Efficiently finding an element in in an array where consecutive elements differ by +1/0/-1

Question

I have this problem, that I feel I am vastly overcomplicating. I feel like this should be incredibly basic, but I am stumbling on a mental block.

The question reads as follows:

Given an array of integers A[1..n], such that A[1] ≤ A[n] and for all i, 1 ≤ i < n, we have |A[i] − A[i+ 1]| ≤ 1. Devise an semi-efficient algorithm (better in the worst case then the native case of looking at every cell in the array) to find any j such that A[j] = z for a given value of z, A[1] ≤ z ≤ A[n].

My understanding of the given array is as follows: You have an array that is 1-indexed where the first element of the array is smaller than or equal to the last element of the array. Each element of the array is with in 1 of the previous one (So A[2] could be -1, 0, or +1 of A[1]'s value).

I have had several solutions to this question all of which have had there issues, here is an example of one to show my thought process.

i = 2
while i <= n {
    if (A[i] == x) then 
        break // This can be changed into a less messy case where
              // I don't use break, but this is a rough concept
    else if (abs(A[i] - j) <= 1) then 
        i--
    else 
        i += 2

}

This however fails when most of the values inside the array are repeating.

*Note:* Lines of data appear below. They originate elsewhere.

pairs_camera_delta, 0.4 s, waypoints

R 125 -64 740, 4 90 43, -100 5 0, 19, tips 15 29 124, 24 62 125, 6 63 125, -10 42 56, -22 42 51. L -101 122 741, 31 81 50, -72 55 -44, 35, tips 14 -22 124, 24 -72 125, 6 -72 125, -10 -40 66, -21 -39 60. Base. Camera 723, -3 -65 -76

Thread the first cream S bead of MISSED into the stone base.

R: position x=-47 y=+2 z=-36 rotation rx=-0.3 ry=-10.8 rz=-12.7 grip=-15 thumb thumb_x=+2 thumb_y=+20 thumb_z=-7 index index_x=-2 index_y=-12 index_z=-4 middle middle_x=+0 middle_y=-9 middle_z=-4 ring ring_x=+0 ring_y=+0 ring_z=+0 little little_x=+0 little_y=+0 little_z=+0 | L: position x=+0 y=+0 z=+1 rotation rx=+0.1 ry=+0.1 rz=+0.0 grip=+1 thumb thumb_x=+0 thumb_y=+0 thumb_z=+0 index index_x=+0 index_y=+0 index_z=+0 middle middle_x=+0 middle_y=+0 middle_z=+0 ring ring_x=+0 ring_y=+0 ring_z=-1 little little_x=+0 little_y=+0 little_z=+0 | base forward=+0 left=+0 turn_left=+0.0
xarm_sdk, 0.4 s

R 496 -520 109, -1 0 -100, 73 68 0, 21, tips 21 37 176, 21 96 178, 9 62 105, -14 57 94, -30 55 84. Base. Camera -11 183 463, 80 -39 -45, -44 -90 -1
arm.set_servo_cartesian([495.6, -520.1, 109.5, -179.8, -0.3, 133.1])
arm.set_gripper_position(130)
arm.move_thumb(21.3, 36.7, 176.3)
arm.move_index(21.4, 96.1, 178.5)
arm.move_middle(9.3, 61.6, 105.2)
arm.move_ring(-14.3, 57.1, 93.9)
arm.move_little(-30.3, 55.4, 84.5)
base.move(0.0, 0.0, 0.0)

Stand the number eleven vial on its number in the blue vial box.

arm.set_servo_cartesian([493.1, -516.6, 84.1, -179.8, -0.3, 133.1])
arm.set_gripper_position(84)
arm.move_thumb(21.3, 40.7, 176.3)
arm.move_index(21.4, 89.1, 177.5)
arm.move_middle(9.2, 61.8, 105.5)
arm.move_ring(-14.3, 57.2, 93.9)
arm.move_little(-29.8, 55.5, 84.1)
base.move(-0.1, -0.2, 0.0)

An array of [1 1 1 1 1 1 1 1 1 1 2] where searching for 2 for example, it would run forever.

Most of my attempted algorithms follow a similar concept of incrementing by 2, as that seems like the most logical approach when dealing with with an array that is increasing by a maximum of 1, however, I am struggling to find any that would work in a case such as [1 1 1 1 1 1 1 1 1 1 2] as they all either fail, or match the native worst case of n.

I am unsure if I am struggling because I don't understand what the question is asking, or if I am simply struggling to to put together an algorithm.

What would an algorithm look like that fits the requirements?

Answer 1

This can be solved via a form of modified binary search. The most important premises:

• the input array always contains the element
• distance between adjacent elements is always 1
• there's always an increasingly ordered subarray containing the searched value

Taking it from there we can apply two strategies:

• divide and conquer: we can reduce the range searched by half, since we always know which subarray will definitely contain the specified value as a part of an increasing sequence.
• limiting the search-range: suppose the searched value is 3 and the limiting value on the right half of the range is 6, we can then shift the right limit to the left by 3 cells.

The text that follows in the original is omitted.